Write yaml manually。yaml has enough traps, so I avoid it as much as possible. Instead, our Kubernetes resource definition is created using TypeScript and Pulumi. Non-built-in resources and operators。I've previously written about how controlling the loop pattern is a double-edged sword: it's the core idea that makes K8s powerful, but it's also indirectness and complexity. The Operator pattern and custom resources allow third-party software to do its own control loop using Kubernetes' powerful infrastructure, an idea that's great in theory but I find clumsy in practice. We don't use cert-manager, we use caddy's certificate automation. helm。Helm doesn't work because of the operator and the lack of yaml rules, but I also think that using unstructured string templates to generate machine-parseable content means introducing vulnerability without benefits. It's like hammering nails into a chalkboard for me, sorry. Anything with "grid" in the name。I guess they work for some people, but they don't work for me, and they don't work for this person. ingress resources。I haven't left any scars on this, and I know some people will use them efficiently, but one of the themes of our successful use of kubernetes is to avoid adding unnecessary layers of indirection. Configuring caddy works for us, so that's all we do.
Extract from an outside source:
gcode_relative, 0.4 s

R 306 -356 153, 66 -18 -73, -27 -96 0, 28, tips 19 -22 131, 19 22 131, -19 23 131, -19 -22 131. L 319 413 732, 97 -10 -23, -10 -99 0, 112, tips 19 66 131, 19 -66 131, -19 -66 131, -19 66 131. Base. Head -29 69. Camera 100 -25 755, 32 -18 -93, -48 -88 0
Try to replicate the entire k8s stack locally。We don't use tools like k3s or kind to replicate production exactly, but just use docker compose or our own scripts to spin up a subset of systems we really care about in the moment.
I mentioned the fact above that we run ephemeral, interactive, session-alive processes on kubernetes for a short time. We quickly realized that Kubernetes was designed for container startup time, not for robustness and modularity. As a general rule, my opinion is that kubernetes is good for redundant running some long-running processes, but if one is waiting for a pod to start, kubernetes is the wrong choice. I'll admit I'm talking about my book here, but at least it's an open-source book: we use a MIT-licensed Rust orchestrator called plane, which we specifically designed to quickly schedule and run processes for interactive workloads (i.e. someone is waiting for them). For the sake of completeness, I should also mention that some of the kubernetes alternatives that have emerged are very good. Especially if you don't want or need requirement 3 (the ability to designate infrastructure as **) on my initial list. For one of our products, we chose to use Railway instead of our K8S cluster, mainly for the preview of the environment. Some of my friends who really respect Render are full of praise (I've dabbled in, but personally think Railway's environment model is more concise). I also prefer Flight Control's bring-your-own-cloud approach. For many SaaS type applications, you've probably gone far with those tools (referring to the ones mentioned earlier). But if you meet the three requirements listed at the beginning of this article, and take a rigorous approach, then don't let anyone tell you it's too early to use Kubernetes.